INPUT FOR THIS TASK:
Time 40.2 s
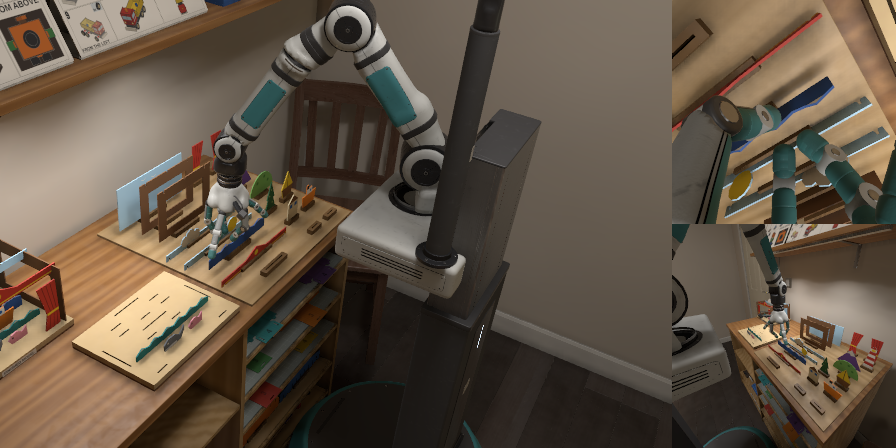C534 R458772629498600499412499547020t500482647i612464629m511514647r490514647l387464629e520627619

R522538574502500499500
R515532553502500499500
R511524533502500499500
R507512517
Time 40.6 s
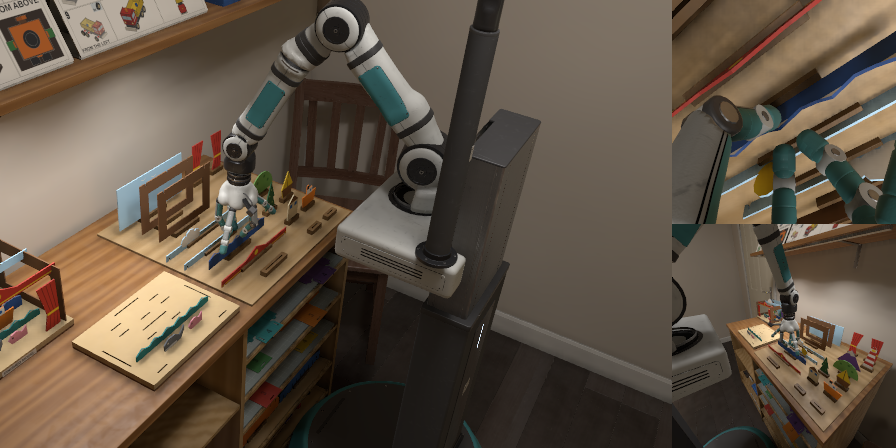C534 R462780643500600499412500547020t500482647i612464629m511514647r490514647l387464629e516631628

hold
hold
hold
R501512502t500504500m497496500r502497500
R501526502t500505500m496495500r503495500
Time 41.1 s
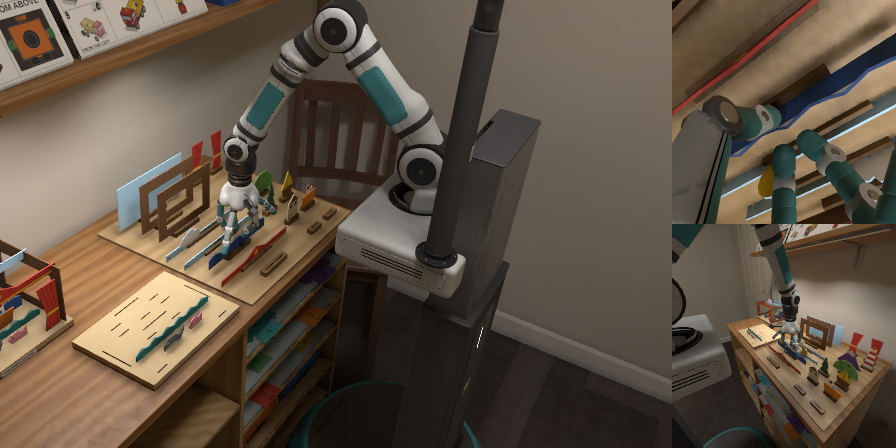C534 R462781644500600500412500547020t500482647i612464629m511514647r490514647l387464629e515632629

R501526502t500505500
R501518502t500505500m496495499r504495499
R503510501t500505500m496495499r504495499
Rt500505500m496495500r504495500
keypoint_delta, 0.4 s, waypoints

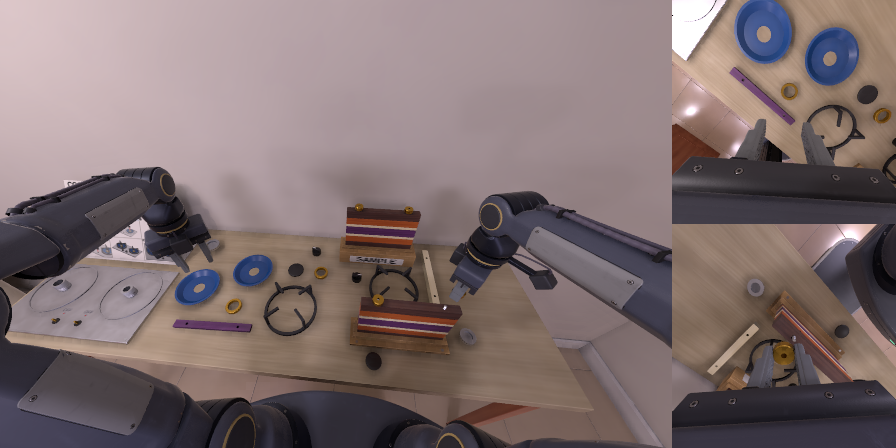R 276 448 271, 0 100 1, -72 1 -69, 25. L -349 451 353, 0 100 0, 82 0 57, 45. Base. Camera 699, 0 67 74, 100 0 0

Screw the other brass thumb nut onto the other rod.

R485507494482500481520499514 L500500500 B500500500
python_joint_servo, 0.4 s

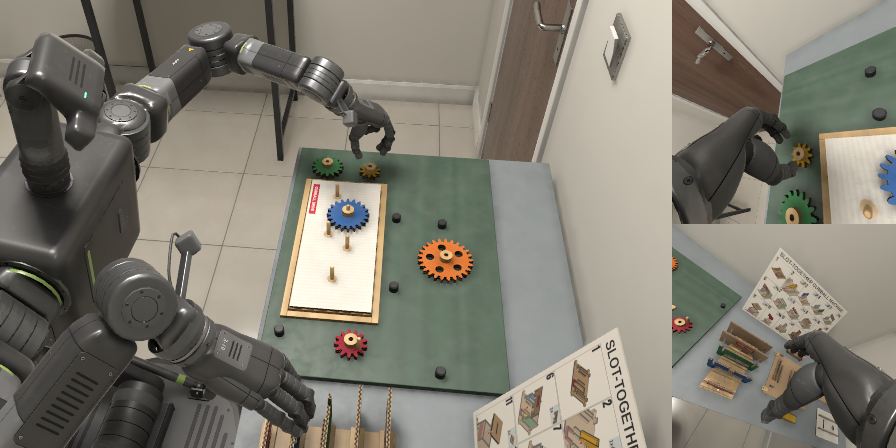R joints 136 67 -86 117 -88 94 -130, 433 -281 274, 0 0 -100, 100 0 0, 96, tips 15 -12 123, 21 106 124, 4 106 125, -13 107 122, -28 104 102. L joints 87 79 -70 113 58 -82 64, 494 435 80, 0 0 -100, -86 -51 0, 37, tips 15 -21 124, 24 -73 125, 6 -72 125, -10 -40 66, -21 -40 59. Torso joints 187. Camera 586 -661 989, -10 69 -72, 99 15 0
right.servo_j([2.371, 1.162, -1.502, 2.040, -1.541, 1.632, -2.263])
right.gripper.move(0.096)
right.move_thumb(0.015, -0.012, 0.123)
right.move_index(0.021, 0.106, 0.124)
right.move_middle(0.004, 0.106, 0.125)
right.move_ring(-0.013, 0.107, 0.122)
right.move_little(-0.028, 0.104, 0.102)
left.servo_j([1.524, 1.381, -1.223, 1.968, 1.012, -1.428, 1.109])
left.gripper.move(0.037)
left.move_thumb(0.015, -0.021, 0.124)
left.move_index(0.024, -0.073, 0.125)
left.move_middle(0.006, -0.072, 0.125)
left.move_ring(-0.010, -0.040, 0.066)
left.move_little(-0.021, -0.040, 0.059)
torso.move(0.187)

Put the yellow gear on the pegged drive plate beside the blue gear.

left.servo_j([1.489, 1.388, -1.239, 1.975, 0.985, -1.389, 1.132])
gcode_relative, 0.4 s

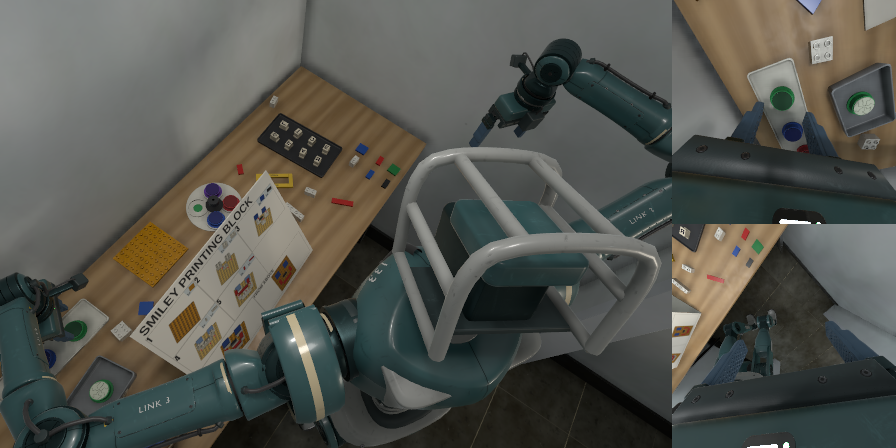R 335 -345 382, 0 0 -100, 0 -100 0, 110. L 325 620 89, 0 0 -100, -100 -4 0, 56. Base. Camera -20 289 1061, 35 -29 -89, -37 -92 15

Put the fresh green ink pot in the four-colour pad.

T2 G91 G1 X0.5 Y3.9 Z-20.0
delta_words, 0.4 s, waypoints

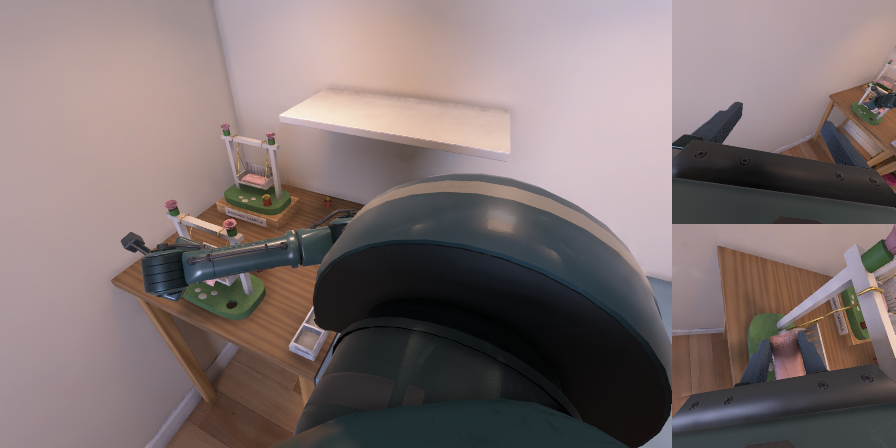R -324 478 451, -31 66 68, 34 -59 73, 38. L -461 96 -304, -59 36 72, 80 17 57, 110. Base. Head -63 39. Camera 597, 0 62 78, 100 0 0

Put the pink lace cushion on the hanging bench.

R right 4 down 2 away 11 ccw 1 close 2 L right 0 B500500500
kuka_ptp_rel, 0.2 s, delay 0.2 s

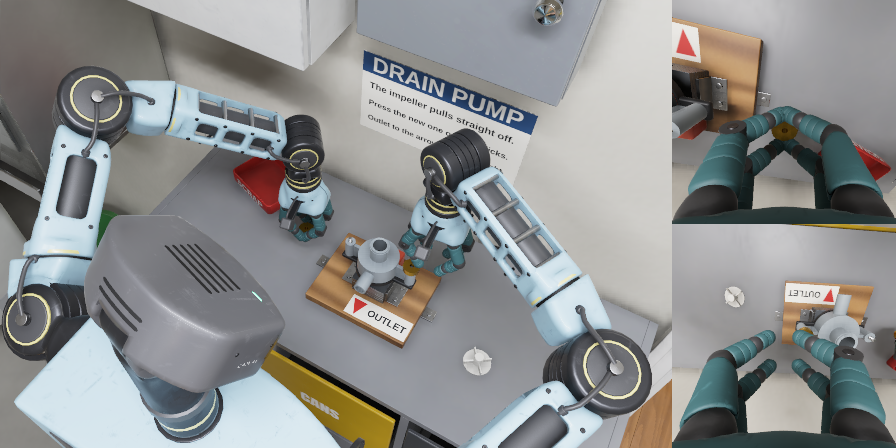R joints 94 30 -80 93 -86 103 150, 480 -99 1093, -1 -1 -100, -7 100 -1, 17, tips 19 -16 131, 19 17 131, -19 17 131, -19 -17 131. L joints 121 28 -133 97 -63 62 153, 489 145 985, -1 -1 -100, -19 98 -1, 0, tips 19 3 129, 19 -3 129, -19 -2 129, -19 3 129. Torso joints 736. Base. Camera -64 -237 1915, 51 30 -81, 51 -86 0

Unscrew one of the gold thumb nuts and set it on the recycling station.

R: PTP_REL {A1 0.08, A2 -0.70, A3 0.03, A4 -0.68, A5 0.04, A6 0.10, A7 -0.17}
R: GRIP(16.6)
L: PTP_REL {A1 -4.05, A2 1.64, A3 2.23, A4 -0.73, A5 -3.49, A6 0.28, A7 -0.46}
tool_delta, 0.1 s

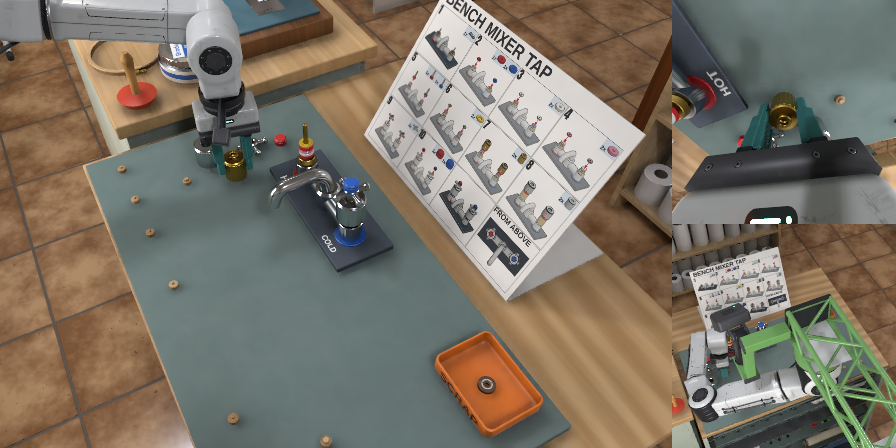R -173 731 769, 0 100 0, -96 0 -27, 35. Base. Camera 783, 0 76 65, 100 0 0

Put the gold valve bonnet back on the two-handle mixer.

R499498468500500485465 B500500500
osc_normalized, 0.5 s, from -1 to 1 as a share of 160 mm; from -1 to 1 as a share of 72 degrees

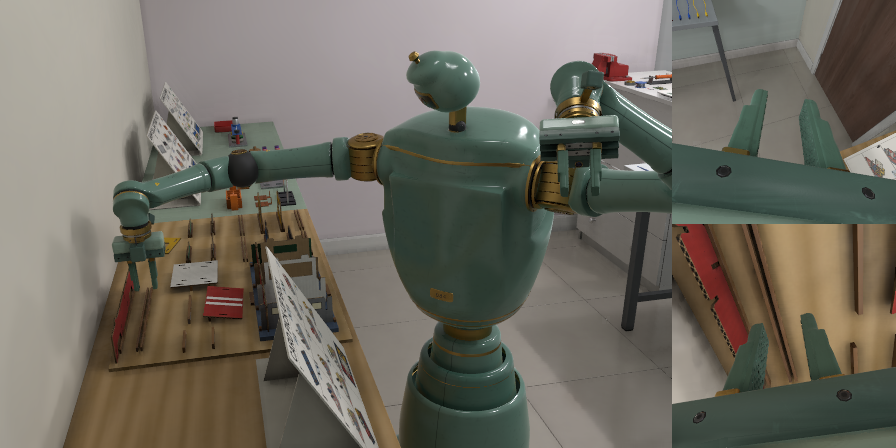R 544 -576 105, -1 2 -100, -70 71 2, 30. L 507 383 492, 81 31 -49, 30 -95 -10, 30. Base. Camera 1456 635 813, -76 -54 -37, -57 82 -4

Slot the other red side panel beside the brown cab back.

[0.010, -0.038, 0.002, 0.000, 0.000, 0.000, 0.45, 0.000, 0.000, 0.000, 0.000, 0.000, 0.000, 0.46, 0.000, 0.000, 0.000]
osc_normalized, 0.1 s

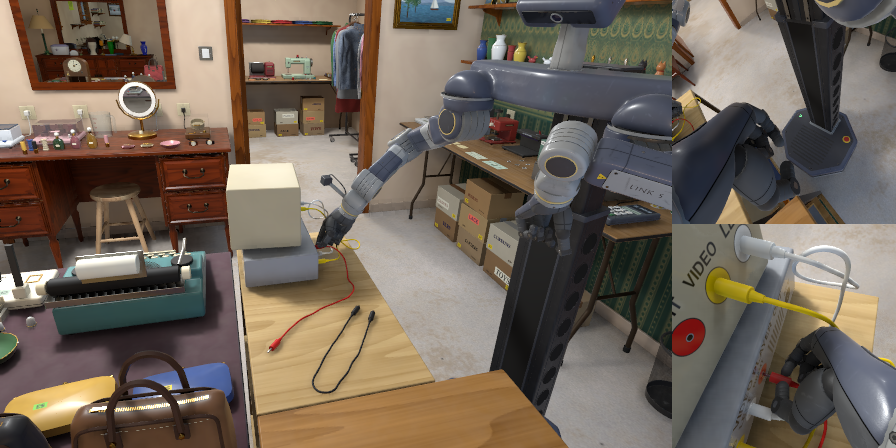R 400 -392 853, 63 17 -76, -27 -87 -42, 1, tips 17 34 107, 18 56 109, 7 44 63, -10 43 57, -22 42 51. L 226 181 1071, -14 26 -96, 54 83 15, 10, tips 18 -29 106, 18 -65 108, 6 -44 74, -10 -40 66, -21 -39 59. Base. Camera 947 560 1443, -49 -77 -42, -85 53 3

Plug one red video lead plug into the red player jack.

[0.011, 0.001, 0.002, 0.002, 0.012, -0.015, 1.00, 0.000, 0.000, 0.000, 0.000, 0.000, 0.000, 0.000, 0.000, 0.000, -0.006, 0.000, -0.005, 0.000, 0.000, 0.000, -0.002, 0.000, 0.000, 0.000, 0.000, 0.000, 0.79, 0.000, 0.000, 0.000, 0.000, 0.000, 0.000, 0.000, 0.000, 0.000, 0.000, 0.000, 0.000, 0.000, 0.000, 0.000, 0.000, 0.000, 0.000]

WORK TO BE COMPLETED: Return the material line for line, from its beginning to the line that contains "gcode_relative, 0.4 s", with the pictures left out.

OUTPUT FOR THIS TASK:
Time 40.2 s
C534 R458772629498600499412499547020t500482647i612464629m511514647r490514647l387464629e520627619

R522538574502500499500
R515532553502500499500
R511524533502500499500
R507512517
Time 40.6 s
C534 R462780643500600499412500547020t500482647i612464629m511514647r490514647l387464629e516631628

hold
hold
hold
R501512502t500504500m497496500r502497500
R501526502t500505500m496495500r503495500
Time 41.1 s
C534 R462781644500600500412500547020t500482647i612464629m511514647r490514647l387464629e515632629

R501526502t500505500
R501518502t500505500m496495499r504495499
R503510501t500505500m496495499r504495499
Rt500505500m496495500r504495500
keypoint_delta, 0.4 s, waypoints

R 276 448 271, 0 100 1, -72 1 -69, 25. L -349 451 353, 0 100 0, 82 0 57, 45. Base. Camera 699, 0 67 74, 100 0 0

Screw the other brass thumb nut onto the other rod.

R485507494482500481520499514 L500500500 B500500500
python_joint_servo, 0.4 s

R joints 136 67 -86 117 -88 94 -130, 433 -281 274, 0 0 -100, 100 0 0, 96, tips 15 -12 123, 21 106 124, 4 106 125, -13 107 122, -28 104 102. L joints 87 79 -70 113 58 -82 64, 494 435 80, 0 0 -100, -86 -51 0, 37, tips 15 -21 124, 24 -73 125, 6 -72 125, -10 -40 66, -21 -40 59. Torso joints 187. Camera 586 -661 989, -10 69 -72, 99 15 0
right.servo_j([2.371, 1.162, -1.502, 2.040, -1.541, 1.632, -2.263])
right.gripper.move(0.096)
right.move_thumb(0.015, -0.012, 0.123)
right.move_index(0.021, 0.106, 0.124)
right.move_middle(0.004, 0.106, 0.125)
right.move_ring(-0.013, 0.107, 0.122)
right.move_little(-0.028, 0.104, 0.102)
left.servo_j([1.524, 1.381, -1.223, 1.968, 1.012, -1.428, 1.109])
left.gripper.move(0.037)
left.move_thumb(0.015, -0.021, 0.124)
left.move_index(0.024, -0.073, 0.125)
left.move_middle(0.006, -0.072, 0.125)
left.move_ring(-0.010, -0.040, 0.066)
left.move_little(-0.021, -0.040, 0.059)
torso.move(0.187)

Put the yellow gear on the pegged drive plate beside the blue gear.

left.servo_j([1.489, 1.388, -1.239, 1.975, 0.985, -1.389, 1.132])
gcode_relative, 0.4 s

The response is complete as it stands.